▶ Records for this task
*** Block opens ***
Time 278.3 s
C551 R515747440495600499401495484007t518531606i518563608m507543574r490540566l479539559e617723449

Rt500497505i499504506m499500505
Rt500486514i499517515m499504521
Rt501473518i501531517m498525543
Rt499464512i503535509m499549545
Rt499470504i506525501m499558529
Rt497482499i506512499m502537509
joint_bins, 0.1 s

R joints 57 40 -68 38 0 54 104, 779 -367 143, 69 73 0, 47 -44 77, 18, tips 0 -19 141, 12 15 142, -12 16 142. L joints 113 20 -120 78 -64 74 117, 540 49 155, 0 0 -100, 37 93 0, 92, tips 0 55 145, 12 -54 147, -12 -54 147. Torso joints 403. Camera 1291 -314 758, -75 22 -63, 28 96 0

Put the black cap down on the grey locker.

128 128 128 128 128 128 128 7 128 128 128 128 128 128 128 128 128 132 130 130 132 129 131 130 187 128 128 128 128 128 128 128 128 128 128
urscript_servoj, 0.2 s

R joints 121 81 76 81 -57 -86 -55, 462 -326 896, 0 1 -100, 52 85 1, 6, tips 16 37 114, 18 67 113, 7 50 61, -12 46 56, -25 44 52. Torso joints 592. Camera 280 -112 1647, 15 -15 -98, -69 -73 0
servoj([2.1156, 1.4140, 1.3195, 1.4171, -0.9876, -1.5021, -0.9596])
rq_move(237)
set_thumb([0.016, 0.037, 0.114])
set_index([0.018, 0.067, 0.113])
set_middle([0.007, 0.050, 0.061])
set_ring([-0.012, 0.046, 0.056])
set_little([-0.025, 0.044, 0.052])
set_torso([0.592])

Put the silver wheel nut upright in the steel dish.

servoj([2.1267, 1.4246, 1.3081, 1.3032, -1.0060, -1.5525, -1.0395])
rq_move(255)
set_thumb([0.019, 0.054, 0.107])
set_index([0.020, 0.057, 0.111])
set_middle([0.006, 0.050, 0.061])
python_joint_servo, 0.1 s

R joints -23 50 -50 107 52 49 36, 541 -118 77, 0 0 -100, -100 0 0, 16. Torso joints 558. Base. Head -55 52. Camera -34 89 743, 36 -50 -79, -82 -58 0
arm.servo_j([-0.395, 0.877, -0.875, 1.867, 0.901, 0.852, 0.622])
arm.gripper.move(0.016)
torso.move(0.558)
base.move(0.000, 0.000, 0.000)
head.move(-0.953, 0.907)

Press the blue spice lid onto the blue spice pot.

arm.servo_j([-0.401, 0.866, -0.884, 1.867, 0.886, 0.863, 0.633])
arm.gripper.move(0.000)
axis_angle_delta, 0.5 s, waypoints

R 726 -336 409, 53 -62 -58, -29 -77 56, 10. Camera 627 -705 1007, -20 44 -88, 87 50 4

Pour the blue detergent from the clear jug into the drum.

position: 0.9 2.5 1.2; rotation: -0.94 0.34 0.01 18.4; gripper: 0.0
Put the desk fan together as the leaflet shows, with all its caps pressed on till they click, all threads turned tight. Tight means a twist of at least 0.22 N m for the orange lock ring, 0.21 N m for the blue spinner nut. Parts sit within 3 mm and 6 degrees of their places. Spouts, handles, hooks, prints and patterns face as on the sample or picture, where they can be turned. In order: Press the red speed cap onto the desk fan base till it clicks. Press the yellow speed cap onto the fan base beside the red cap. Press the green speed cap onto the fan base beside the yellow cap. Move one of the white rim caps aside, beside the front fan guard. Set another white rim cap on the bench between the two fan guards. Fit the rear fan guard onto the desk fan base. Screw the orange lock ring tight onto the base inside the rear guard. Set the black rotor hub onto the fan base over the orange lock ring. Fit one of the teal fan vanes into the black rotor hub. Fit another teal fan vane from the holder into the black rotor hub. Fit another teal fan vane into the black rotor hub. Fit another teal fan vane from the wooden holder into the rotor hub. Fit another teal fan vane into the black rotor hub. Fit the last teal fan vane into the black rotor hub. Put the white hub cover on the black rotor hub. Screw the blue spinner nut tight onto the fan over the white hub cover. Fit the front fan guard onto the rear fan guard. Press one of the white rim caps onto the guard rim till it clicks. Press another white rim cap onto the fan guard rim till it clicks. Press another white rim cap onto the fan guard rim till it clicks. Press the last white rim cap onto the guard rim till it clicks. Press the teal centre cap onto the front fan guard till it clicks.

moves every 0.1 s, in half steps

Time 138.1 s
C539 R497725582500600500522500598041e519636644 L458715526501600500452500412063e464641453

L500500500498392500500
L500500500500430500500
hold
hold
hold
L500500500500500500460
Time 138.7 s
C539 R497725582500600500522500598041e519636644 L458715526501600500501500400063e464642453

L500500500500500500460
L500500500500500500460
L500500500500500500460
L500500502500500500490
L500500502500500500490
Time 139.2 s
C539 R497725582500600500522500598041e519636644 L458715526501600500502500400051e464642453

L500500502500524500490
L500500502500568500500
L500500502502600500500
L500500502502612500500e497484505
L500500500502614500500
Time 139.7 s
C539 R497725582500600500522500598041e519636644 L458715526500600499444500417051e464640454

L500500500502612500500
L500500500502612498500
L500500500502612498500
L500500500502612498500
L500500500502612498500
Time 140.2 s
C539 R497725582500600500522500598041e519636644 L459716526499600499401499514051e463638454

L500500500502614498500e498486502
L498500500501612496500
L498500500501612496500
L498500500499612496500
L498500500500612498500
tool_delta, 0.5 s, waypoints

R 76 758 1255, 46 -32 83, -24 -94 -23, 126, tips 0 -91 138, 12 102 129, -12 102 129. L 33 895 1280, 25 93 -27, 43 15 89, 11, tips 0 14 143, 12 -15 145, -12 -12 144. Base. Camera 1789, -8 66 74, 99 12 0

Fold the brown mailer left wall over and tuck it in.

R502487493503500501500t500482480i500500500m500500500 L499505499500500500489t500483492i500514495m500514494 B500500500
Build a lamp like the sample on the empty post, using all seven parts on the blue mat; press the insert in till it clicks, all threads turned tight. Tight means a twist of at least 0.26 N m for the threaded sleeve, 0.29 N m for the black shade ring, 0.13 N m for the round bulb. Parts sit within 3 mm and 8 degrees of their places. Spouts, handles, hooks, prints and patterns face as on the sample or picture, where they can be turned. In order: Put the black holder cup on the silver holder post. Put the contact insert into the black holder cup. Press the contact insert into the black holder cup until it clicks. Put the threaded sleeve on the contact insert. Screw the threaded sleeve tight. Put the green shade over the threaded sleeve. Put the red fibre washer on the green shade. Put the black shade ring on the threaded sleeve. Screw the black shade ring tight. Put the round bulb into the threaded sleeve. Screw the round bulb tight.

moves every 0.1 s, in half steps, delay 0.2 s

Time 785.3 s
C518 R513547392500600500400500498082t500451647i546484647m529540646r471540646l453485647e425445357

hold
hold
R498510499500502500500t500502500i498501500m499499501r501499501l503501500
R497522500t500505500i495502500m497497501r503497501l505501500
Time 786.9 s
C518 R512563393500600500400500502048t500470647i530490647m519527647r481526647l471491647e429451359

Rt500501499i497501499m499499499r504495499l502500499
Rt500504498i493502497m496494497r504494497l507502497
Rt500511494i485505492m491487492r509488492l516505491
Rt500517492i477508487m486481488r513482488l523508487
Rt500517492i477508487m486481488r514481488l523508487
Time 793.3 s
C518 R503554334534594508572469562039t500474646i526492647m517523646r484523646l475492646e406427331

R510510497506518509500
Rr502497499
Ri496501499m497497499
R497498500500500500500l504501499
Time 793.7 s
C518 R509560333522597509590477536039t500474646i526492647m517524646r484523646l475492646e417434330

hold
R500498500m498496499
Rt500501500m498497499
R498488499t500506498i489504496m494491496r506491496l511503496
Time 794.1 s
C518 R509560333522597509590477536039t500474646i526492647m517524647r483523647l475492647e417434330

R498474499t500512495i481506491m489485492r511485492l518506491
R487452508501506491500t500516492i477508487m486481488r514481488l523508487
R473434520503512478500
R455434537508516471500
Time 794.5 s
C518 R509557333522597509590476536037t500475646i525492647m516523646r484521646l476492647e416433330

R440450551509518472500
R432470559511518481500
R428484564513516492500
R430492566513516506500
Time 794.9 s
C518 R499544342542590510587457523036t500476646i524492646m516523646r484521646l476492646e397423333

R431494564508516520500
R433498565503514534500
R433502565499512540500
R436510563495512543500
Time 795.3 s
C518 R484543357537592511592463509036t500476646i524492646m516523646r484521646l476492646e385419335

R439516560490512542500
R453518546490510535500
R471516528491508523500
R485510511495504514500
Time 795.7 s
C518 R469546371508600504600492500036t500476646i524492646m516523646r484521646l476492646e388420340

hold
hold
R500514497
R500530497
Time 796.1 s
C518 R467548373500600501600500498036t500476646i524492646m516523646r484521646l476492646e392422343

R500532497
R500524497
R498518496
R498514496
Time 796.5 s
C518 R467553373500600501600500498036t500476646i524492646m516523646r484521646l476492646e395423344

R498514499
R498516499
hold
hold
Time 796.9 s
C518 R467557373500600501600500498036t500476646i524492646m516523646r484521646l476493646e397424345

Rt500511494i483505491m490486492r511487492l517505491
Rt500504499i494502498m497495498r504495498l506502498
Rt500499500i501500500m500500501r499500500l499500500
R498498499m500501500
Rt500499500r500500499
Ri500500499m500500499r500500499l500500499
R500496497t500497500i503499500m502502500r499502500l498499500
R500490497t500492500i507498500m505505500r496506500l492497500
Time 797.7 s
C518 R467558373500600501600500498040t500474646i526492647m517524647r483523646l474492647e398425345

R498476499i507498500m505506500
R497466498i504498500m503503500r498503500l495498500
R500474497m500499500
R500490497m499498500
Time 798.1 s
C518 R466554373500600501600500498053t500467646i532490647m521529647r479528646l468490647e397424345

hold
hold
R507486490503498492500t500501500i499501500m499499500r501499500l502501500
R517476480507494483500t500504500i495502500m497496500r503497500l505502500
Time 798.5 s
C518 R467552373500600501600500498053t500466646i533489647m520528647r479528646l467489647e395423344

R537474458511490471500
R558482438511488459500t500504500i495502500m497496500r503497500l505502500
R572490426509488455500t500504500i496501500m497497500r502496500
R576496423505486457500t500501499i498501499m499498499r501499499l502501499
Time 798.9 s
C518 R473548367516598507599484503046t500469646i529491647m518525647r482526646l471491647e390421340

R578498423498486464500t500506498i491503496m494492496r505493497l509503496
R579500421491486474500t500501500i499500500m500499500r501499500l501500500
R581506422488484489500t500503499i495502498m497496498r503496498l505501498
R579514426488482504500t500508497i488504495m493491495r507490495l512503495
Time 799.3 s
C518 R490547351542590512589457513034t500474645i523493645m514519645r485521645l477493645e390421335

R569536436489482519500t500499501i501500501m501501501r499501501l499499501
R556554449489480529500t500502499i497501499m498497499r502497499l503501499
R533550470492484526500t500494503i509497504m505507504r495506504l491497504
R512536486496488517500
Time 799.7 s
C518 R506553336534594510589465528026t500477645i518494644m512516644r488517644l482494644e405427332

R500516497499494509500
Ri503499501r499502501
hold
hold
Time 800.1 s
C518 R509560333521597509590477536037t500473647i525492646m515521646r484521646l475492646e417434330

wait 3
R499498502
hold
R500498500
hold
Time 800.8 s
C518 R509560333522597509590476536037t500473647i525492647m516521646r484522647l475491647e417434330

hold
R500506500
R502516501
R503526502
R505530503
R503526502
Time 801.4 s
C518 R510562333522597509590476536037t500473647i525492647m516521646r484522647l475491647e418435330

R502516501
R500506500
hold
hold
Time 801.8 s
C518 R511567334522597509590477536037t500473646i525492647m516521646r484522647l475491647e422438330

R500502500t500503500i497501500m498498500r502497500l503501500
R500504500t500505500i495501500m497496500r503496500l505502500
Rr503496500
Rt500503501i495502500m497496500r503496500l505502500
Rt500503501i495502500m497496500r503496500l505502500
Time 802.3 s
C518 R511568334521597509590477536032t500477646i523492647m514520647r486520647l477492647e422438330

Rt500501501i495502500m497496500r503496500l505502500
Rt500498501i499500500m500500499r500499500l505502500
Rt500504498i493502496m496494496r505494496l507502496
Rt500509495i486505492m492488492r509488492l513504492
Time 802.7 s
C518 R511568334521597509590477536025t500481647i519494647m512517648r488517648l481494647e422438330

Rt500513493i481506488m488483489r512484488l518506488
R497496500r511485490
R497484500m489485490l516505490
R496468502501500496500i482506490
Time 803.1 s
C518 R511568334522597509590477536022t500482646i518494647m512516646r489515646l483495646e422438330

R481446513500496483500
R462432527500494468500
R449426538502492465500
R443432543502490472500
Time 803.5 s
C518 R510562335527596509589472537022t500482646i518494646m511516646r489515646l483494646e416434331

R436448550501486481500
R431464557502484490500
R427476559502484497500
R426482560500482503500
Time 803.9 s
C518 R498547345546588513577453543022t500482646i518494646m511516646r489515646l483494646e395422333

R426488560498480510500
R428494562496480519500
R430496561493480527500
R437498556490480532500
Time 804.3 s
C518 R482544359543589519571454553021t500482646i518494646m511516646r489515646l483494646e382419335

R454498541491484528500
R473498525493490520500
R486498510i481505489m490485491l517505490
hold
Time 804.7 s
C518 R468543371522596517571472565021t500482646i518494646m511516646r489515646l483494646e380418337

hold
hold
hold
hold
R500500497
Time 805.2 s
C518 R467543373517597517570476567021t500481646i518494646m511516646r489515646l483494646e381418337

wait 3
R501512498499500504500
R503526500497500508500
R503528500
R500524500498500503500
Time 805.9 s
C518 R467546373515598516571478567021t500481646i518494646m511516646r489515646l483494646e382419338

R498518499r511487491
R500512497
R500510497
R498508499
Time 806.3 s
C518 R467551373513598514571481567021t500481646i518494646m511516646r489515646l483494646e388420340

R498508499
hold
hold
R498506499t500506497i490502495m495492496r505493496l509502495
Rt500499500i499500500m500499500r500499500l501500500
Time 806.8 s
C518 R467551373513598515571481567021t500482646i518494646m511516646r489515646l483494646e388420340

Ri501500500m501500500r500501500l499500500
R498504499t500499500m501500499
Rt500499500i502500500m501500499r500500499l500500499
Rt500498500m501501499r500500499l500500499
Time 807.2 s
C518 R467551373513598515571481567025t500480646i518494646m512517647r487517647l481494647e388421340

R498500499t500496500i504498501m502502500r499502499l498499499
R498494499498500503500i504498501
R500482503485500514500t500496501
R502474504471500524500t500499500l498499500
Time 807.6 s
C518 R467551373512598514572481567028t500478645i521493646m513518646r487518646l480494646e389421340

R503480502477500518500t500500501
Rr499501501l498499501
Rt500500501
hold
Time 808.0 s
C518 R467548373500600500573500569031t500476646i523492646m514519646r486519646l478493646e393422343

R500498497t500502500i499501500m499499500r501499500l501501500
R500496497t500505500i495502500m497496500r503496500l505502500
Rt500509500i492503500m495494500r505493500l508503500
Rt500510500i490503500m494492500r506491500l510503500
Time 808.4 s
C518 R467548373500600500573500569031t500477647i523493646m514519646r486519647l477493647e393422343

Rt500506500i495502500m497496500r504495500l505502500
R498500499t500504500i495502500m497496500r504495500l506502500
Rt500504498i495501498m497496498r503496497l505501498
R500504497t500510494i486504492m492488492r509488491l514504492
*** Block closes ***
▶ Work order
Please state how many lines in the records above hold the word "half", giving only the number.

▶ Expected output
2